В этот момент ему захотелось пойти в армию. Он все же ограниченно годен, хотя и в военное время; может быть, к лету обстановка еще более напряжется, и его призовут. Он допил пиво, и мужичонка в треухе попросил у него на кружечку; Миша дал — «хоть одному творенью»… Никакой радости от опьянения не было, скорее гордое сознание отверженности: нет, не они меня отвергли, я их отверг. А все эти мальчики и девочки пусть плавают в своем аквариуме, где на стенках нарисованы античность и барокко. Когда–нибудь Валя Крапивина, павшая окончательно, будет тут, среди синих баб, глядящих на мужчин с жалкой надеждой и тайной ненавистью. А одним из этих мужчин буду я, понял он внезапно; мы встретимся на дне, на дне встречаются все… Ночью у него страшно болела голова, болела так, что в ней не осталось ни одной мысли.

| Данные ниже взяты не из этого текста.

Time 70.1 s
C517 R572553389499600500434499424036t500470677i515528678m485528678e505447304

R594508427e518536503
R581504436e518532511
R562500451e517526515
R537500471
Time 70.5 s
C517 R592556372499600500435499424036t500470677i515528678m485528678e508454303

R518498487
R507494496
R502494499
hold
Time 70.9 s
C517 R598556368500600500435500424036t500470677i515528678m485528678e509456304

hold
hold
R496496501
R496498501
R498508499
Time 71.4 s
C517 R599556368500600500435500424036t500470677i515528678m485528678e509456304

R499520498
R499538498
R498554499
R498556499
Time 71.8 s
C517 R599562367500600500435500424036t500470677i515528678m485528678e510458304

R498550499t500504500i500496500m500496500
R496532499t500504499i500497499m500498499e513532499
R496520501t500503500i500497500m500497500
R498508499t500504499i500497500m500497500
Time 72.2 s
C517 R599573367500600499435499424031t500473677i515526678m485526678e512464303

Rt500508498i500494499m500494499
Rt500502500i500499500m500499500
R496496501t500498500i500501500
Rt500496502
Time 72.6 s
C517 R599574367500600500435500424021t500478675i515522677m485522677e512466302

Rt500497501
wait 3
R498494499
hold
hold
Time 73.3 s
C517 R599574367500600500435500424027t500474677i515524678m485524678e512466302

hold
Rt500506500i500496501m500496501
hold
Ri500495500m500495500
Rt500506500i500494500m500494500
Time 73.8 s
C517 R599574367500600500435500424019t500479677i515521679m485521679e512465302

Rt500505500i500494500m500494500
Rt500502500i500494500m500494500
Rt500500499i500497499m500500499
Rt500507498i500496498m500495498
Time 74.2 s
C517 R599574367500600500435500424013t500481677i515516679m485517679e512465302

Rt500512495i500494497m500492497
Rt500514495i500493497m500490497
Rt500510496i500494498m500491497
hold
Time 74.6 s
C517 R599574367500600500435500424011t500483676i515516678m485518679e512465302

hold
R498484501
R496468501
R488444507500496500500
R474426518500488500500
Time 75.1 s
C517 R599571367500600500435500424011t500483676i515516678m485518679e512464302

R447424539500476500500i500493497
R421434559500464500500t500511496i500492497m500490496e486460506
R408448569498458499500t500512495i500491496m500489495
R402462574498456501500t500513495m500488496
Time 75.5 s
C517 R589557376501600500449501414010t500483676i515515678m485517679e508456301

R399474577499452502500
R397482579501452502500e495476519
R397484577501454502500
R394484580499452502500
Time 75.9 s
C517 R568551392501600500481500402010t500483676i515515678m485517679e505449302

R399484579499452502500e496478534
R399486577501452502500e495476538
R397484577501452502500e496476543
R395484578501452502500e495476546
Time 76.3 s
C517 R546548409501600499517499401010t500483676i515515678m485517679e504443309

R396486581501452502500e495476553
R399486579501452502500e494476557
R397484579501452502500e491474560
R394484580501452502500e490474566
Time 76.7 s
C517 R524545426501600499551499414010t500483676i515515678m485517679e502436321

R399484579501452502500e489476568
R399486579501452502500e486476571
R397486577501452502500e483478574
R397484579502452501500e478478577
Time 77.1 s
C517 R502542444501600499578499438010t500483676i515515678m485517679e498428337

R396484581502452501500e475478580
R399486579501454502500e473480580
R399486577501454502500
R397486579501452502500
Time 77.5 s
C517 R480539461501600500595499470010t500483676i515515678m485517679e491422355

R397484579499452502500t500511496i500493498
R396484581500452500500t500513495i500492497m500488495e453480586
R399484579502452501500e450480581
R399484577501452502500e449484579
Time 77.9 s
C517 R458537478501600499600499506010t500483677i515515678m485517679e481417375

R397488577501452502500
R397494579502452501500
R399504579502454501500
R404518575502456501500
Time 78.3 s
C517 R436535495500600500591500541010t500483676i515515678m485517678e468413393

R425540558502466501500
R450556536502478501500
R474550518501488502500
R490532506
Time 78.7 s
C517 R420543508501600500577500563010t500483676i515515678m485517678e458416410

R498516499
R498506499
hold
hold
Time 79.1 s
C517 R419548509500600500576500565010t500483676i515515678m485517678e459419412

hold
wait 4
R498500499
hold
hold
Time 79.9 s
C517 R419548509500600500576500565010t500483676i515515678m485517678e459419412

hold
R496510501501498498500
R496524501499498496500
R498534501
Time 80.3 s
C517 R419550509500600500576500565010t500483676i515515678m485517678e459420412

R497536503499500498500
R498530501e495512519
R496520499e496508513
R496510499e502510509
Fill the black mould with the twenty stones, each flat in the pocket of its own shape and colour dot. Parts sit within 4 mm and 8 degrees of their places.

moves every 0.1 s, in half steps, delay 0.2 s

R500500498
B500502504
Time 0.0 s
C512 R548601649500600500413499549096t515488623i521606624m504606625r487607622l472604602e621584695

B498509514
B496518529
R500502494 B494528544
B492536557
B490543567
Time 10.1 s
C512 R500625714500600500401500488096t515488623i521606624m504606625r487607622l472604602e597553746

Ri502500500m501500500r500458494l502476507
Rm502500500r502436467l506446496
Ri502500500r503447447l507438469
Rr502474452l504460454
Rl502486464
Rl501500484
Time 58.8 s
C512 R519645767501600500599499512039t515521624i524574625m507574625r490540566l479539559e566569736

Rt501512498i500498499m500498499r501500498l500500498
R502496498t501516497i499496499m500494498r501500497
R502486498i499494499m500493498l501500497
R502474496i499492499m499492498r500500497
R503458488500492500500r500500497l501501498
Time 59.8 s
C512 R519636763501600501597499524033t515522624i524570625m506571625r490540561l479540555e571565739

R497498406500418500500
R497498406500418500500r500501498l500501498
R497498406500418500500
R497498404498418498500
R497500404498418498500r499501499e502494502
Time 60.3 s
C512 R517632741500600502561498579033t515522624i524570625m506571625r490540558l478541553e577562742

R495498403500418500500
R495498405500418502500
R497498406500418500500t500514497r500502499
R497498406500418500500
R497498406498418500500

А Валя Крапивина, напротив, до известного момента проводила ночь очень весело. Георгий Степаныч был мужчина конкретный, без разговоров и всяких развлечений вроде ресторанов. Он один раз сводил ее в кино, и после этого кино, в котором он вел себя совершенно прилично, она даже не сомневалась ни минутки, что теперь уже кина больше не будет. Ей надо было теперь отрабатывать. И она с большим облегчением, с радостью, без сомнений пошла в руки своей судьбе, потому что теперь ей не надо было изображать вдову. Здесь она была не вдовой, а секретаршей, и круг ее обязанностей был понятен.